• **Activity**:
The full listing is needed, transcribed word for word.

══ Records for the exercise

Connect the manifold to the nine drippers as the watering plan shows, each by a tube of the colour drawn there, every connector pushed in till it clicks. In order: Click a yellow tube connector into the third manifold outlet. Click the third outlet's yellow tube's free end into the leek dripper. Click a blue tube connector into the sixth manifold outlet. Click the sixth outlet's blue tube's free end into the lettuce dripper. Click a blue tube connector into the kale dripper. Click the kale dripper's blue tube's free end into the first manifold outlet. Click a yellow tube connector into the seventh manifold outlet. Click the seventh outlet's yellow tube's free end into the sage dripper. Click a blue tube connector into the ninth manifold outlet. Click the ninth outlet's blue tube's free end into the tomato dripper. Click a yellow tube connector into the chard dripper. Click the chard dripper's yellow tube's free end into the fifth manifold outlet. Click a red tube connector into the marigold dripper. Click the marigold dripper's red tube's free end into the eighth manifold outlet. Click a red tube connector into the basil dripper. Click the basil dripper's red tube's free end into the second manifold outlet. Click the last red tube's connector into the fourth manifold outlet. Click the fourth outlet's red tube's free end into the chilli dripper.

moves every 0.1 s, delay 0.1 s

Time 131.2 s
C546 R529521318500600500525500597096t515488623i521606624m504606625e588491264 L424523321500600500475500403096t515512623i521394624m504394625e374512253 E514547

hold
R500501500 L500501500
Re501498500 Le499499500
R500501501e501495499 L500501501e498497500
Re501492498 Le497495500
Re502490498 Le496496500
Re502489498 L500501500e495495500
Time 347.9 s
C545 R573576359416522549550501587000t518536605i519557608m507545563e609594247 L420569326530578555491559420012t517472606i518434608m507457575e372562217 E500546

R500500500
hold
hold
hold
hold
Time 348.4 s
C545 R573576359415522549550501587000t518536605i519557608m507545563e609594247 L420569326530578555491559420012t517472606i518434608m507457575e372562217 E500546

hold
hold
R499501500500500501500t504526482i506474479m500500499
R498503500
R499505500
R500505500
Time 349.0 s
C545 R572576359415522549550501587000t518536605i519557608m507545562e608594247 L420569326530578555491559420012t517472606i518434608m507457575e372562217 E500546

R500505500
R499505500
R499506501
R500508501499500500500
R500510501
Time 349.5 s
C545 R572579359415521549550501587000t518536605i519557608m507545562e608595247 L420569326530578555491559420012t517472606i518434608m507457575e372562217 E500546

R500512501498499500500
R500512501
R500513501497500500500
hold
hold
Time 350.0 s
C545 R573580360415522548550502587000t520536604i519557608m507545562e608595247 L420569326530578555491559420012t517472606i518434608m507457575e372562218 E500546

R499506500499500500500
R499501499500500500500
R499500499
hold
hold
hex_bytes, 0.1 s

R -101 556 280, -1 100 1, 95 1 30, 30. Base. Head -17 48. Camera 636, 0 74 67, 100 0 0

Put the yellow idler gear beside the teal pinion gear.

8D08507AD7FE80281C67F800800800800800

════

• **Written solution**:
Connect the manifold to the nine drippers as the watering plan shows, each by a tube of the colour drawn there, every connector pushed in till it clicks. In order: Click a yellow tube connector into the third manifold outlet. Click the third outlet's yellow tube's free end into the leek dripper. Click a blue tube connector into the sixth manifold outlet. Click the sixth outlet's blue tube's free end into the lettuce dripper. Click a blue tube connector into the kale dripper. Click the kale dripper's blue tube's free end into the first manifold outlet. Click a yellow tube connector into the seventh manifold outlet. Click the seventh outlet's yellow tube's free end into the sage dripper. Click a blue tube connector into the ninth manifold outlet. Click the ninth outlet's blue tube's free end into the tomato dripper. Click a yellow tube connector into the chard dripper. Click the chard dripper's yellow tube's free end into the fifth manifold outlet. Click a red tube connector into the marigold dripper. Click the marigold dripper's red tube's free end into the eighth manifold outlet. Click a red tube connector into the basil dripper. Click the basil dripper's red tube's free end into the second manifold outlet. Click the last red tube's connector into the fourth manifold outlet. Click the fourth outlet's red tube's free end into the chilli dripper.

moves every 0.1 s, delay 0.1 s

Time 131.2 s
C546 R529521318500600500525500597096t515488623i521606624m504606625e588491264 L424523321500600500475500403096t515512623i521394624m504394625e374512253 E514547

hold
R500501500 L500501500
Re501498500 Le499499500
R500501501e501495499 L500501501e498497500
Re501492498 Le497495500
Re502490498 Le496496500
Re502489498 L500501500e495495500
Time 347.9 s
C545 R573576359416522549550501587000t518536605i519557608m507545563e609594247 L420569326530578555491559420012t517472606i518434608m507457575e372562217 E500546

R500500500
hold
hold
hold
hold
Time 348.4 s
C545 R573576359415522549550501587000t518536605i519557608m507545563e609594247 L420569326530578555491559420012t517472606i518434608m507457575e372562217 E500546

hold
hold
R499501500500500501500t504526482i506474479m500500499
R498503500
R499505500
R500505500
Time 349.0 s
C545 R572576359415522549550501587000t518536605i519557608m507545562e608594247 L420569326530578555491559420012t517472606i518434608m507457575e372562217 E500546

R500505500
R499505500
R499506501
R500508501499500500500
R500510501
Time 349.5 s
C545 R572579359415521549550501587000t518536605i519557608m507545562e608595247 L420569326530578555491559420012t517472606i518434608m507457575e372562217 E500546

R500512501498499500500
R500512501
R500513501497500500500
hold
hold
Time 350.0 s
C545 R573580360415522548550502587000t520536604i519557608m507545562e608595247 L420569326530578555491559420012t517472606i518434608m507457575e372562218 E500546

R499506500499500500500
R499501499500500500500
R499500499
hold
hold
hex_bytes, 0.1 s

R -101 556 280, -1 100 1, 95 1 30, 30. Base. Head -17 48. Camera 636, 0 74 67, 100 0 0

Put the yellow idler gear beside the teal pinion gear.

8D08507AD7FE80281C67F800800800800800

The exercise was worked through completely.